Direct measurement of the distribution of dark matter with strongly lensed gravitational waves

TL;DR

This paper proposes using strongly lensed gravitational waves to measure dark matter's distribution and self-interaction properties, offering a new observational approach to constrain dark matter models.

Contribution

It introduces a novel method to probe dark matter self-interactions through gravitational wave lensing measurements, providing model-independent constraints.

Findings

Potential to constrain dark matter self-scattering cross-section with 10-1000 lensed GW events

Robust large-scale dark matter distribution measurements possible

More stringent limits than electromagnetic observations

Abstract

In this Letter, we present a new idea of probing the distribution of dark matter exhibiting elastic and velocity-independent self-interactions. These interactions might be revealed in multiple measurements of strongly lensed gravitational waves, which can be observationally explored to determine the strength of self-scatterings. Specifically, each individual galactic-scale strong-lensing system whose source is a coalescing compact binary emitting gravitational waves will provide a model-independent measurement of the shear viscosity of dark matter along the line of sight.
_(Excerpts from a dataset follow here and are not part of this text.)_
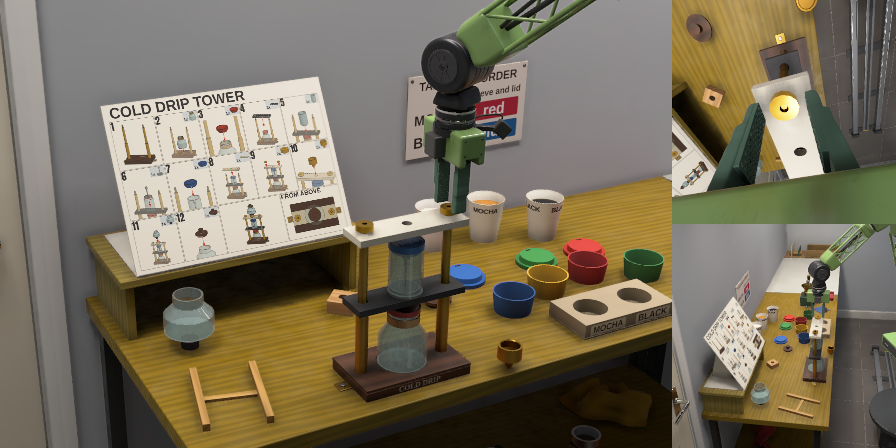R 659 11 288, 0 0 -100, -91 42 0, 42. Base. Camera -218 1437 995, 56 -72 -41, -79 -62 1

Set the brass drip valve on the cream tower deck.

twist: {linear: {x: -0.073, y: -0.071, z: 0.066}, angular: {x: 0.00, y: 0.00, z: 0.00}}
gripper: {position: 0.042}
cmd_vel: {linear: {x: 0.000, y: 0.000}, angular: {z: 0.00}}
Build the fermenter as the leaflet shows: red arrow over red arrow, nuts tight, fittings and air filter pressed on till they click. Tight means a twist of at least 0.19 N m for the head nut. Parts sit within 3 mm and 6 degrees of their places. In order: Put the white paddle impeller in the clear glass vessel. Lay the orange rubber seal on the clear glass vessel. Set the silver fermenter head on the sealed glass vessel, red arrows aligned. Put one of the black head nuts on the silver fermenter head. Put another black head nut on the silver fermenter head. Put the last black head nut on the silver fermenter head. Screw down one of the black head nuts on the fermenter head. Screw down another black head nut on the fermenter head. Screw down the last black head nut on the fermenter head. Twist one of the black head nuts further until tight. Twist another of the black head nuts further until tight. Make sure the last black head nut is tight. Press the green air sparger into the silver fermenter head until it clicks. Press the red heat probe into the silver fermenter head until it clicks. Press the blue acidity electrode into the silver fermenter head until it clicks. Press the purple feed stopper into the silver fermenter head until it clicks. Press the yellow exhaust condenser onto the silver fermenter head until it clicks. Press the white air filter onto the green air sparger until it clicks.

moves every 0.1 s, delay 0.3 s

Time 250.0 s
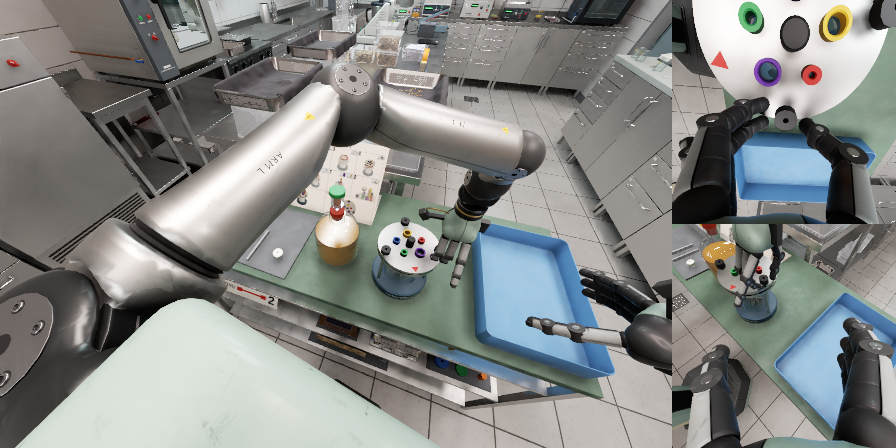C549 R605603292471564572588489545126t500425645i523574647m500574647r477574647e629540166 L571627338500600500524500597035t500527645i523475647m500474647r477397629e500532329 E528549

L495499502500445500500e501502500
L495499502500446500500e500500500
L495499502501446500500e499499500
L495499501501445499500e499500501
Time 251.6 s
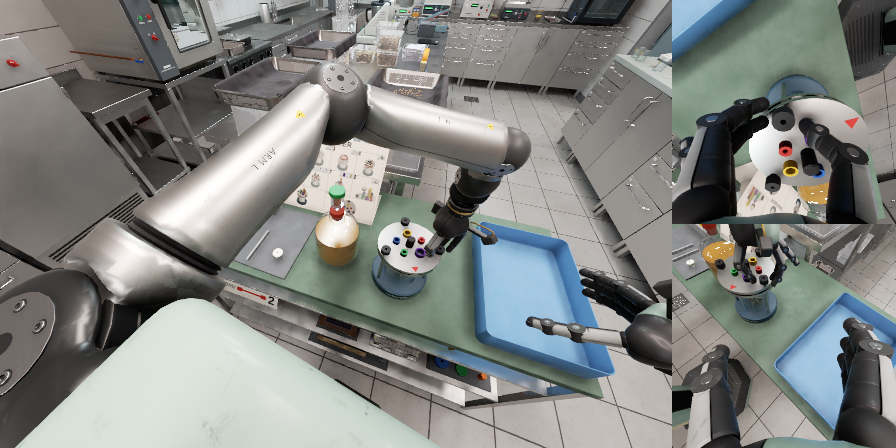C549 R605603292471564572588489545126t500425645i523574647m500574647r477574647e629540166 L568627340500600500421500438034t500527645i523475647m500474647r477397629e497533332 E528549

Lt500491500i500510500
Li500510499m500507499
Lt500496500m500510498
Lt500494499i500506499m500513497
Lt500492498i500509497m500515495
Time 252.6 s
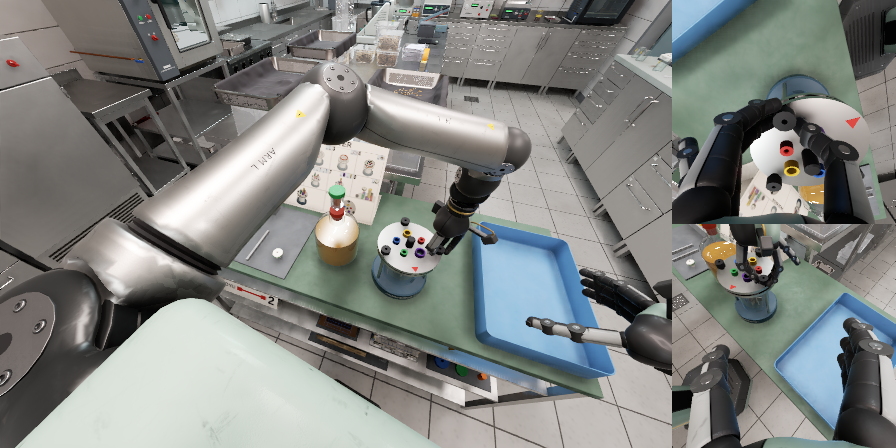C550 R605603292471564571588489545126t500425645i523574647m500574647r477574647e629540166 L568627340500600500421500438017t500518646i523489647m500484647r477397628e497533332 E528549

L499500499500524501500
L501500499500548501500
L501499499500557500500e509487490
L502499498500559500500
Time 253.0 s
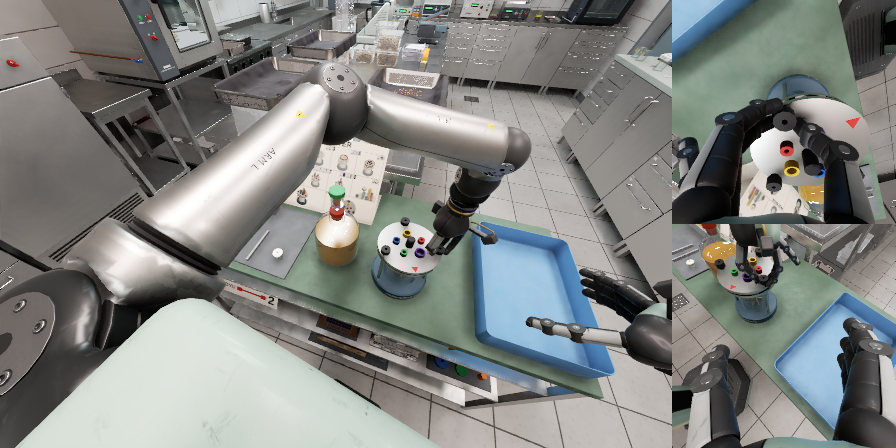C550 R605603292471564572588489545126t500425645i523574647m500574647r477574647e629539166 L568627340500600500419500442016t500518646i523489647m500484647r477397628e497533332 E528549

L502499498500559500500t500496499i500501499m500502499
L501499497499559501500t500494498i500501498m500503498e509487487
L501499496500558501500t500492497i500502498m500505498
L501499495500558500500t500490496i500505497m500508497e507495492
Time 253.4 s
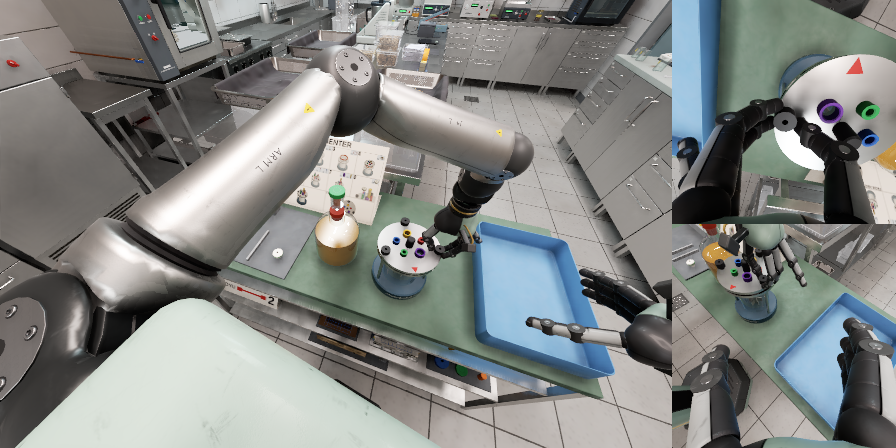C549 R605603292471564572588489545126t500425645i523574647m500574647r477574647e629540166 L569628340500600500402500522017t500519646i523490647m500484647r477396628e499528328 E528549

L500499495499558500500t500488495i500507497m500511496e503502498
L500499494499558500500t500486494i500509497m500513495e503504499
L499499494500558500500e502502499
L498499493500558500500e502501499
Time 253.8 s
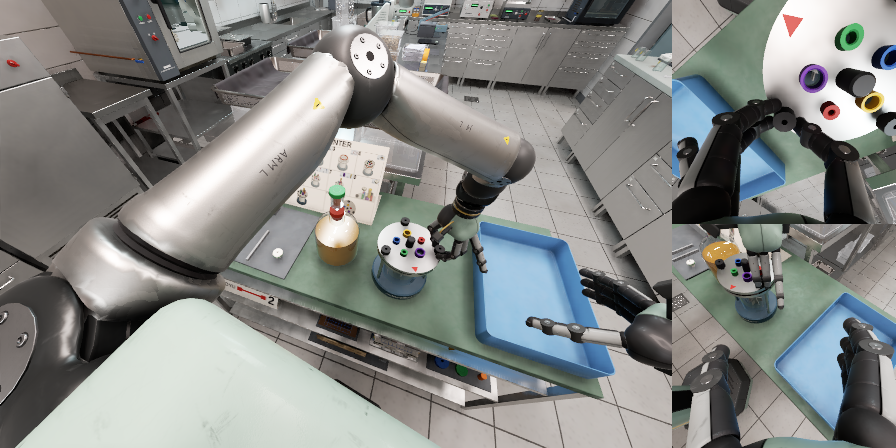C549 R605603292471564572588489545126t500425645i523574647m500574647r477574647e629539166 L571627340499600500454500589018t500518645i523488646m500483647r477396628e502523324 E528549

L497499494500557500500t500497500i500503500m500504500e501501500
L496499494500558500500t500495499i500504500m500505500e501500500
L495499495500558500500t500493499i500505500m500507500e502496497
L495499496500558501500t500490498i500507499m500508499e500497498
These individual measurements could be a probe of large-scale distribution of dark matter and its properties. Our results indicate that with 10-1000 strongly lensed gravitational waves from ET and DECIGO, robust constraints on the large-scale distribution of self-interacting dark matter might be produced. More stringent limits on the dark matter scattering cross-section per unit mass ($\sigma_{\chi}/m_{\chi}$) relevant to galaxy and cluster scales are also expected, compared with the conservative estimates obtained in the electromagnetic domain. Finally, we discuss the effectiveness of our method in the context of self-interacting dark matter particle physics.